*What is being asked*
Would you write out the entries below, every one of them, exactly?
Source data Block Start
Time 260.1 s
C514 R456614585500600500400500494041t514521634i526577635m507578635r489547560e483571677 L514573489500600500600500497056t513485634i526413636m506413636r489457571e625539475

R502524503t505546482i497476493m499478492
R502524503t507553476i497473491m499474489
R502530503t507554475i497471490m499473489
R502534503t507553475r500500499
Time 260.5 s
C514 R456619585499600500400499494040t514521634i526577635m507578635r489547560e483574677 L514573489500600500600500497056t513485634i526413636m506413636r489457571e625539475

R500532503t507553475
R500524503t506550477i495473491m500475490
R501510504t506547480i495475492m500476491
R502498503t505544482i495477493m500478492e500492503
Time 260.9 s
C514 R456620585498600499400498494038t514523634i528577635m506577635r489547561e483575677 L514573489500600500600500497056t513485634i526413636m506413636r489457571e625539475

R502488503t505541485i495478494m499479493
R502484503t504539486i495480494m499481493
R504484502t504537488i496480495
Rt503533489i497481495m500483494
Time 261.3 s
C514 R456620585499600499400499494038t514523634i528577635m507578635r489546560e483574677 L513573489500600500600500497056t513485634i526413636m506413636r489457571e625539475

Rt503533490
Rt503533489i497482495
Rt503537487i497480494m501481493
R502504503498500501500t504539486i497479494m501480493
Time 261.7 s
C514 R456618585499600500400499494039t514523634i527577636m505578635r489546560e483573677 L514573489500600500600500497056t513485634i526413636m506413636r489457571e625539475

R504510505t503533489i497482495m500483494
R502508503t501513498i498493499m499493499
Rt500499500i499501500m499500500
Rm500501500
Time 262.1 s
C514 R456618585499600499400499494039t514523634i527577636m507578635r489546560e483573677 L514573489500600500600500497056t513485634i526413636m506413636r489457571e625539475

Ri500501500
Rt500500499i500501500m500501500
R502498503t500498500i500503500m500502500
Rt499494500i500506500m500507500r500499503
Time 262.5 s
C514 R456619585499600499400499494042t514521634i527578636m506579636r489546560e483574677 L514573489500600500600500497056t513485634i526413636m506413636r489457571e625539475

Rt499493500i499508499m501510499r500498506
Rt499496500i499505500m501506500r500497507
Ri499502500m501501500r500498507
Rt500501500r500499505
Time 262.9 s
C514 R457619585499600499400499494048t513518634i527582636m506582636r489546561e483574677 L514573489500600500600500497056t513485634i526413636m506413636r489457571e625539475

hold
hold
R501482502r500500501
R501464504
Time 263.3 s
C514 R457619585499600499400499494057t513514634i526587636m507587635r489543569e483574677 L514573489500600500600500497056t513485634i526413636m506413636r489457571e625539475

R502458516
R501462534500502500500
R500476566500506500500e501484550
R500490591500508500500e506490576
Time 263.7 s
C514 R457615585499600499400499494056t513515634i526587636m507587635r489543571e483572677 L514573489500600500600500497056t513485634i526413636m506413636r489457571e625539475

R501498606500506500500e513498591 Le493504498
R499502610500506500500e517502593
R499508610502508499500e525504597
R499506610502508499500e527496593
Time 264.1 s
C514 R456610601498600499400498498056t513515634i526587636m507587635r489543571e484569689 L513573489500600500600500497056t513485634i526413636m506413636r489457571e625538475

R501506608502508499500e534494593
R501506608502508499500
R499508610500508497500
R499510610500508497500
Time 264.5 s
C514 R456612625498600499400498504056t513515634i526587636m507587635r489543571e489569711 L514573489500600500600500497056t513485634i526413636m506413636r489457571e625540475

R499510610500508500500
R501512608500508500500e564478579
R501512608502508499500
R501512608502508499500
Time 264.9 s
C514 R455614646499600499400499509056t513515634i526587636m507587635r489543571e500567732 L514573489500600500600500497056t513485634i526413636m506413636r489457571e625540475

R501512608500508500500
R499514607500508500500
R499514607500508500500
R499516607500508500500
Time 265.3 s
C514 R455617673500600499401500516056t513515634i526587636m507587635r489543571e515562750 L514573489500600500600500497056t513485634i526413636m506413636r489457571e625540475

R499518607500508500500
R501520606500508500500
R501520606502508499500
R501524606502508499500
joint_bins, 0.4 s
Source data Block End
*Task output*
Time 260.1 s
C514 R456614585500600500400500494041t514521634i526577635m507578635r489547560e483571677 L514573489500600500600500497056t513485634i526413636m506413636r489457571e625539475

R502524503t505546482i497476493m499478492
R502524503t507553476i497473491m499474489
R502530503t507554475i497471490m499473489
R502534503t507553475r500500499
Time 260.5 s
C514 R456619585499600500400499494040t514521634i526577635m507578635r489547560e483574677 L514573489500600500600500497056t513485634i526413636m506413636r489457571e625539475

R500532503t507553475
R500524503t506550477i495473491m500475490
R501510504t506547480i495475492m500476491
R502498503t505544482i495477493m500478492e500492503
Time 260.9 s
C514 R456620585498600499400498494038t514523634i528577635m506577635r489547561e483575677 L514573489500600500600500497056t513485634i526413636m506413636r489457571e625539475

R502488503t505541485i495478494m499479493
R502484503t504539486i495480494m499481493
R504484502t504537488i496480495
Rt503533489i497481495m500483494
Time 261.3 s
C514 R456620585499600499400499494038t514523634i528577635m507578635r489546560e483574677 L513573489500600500600500497056t513485634i526413636m506413636r489457571e625539475

Rt503533490
Rt503533489i497482495
Rt503537487i497480494m501481493
R502504503498500501500t504539486i497479494m501480493
Time 261.7 s
C514 R456618585499600500400499494039t514523634i527577636m505578635r489546560e483573677 L514573489500600500600500497056t513485634i526413636m506413636r489457571e625539475

R504510505t503533489i497482495m500483494
R502508503t501513498i498493499m499493499
Rt500499500i499501500m499500500
Rm500501500
Time 262.1 s
C514 R456618585499600499400499494039t514523634i527577636m507578635r489546560e483573677 L514573489500600500600500497056t513485634i526413636m506413636r489457571e625539475

Ri500501500
Rt500500499i500501500m500501500
R502498503t500498500i500503500m500502500
Rt499494500i500506500m500507500r500499503
Time 262.5 s
C514 R456619585499600499400499494042t514521634i527578636m506579636r489546560e483574677 L514573489500600500600500497056t513485634i526413636m506413636r489457571e625539475

Rt499493500i499508499m501510499r500498506
Rt499496500i499505500m501506500r500497507
Ri499502500m501501500r500498507
Rt500501500r500499505
Time 262.9 s
C514 R457619585499600499400499494048t513518634i527582636m506582636r489546561e483574677 L514573489500600500600500497056t513485634i526413636m506413636r489457571e625539475

hold
hold
R501482502r500500501
R501464504
Time 263.3 s
C514 R457619585499600499400499494057t513514634i526587636m507587635r489543569e483574677 L514573489500600500600500497056t513485634i526413636m506413636r489457571e625539475

R502458516
R501462534500502500500
R500476566500506500500e501484550
R500490591500508500500e506490576
Time 263.7 s
C514 R457615585499600499400499494056t513515634i526587636m507587635r489543571e483572677 L514573489500600500600500497056t513485634i526413636m506413636r489457571e625539475

R501498606500506500500e513498591 Le493504498
R499502610500506500500e517502593
R499508610502508499500e525504597
R499506610502508499500e527496593
Time 264.1 s
C514 R456610601498600499400498498056t513515634i526587636m507587635r489543571e484569689 L513573489500600500600500497056t513485634i526413636m506413636r489457571e625538475

R501506608502508499500e534494593
R501506608502508499500
R499508610500508497500
R499510610500508497500
Time 264.5 s
C514 R456612625498600499400498504056t513515634i526587636m507587635r489543571e489569711 L514573489500600500600500497056t513485634i526413636m506413636r489457571e625540475

R499510610500508500500
R501512608500508500500e564478579
R501512608502508499500
R501512608502508499500
Time 264.9 s
C514 R455614646499600499400499509056t513515634i526587636m507587635r489543571e500567732 L514573489500600500600500497056t513485634i526413636m506413636r489457571e625540475

R501512608500508500500
R499514607500508500500
R499514607500508500500
R499516607500508500500
Time 265.3 s
C514 R455617673500600499401500516056t513515634i526587636m507587635r489543571e515562750 L514573489500600500600500497056t513485634i526413636m506413636r489457571e625540475

R499518607500508500500
R501520606500508500500
R501520606502508499500
R501524606502508499500
joint_bins, 0.4 s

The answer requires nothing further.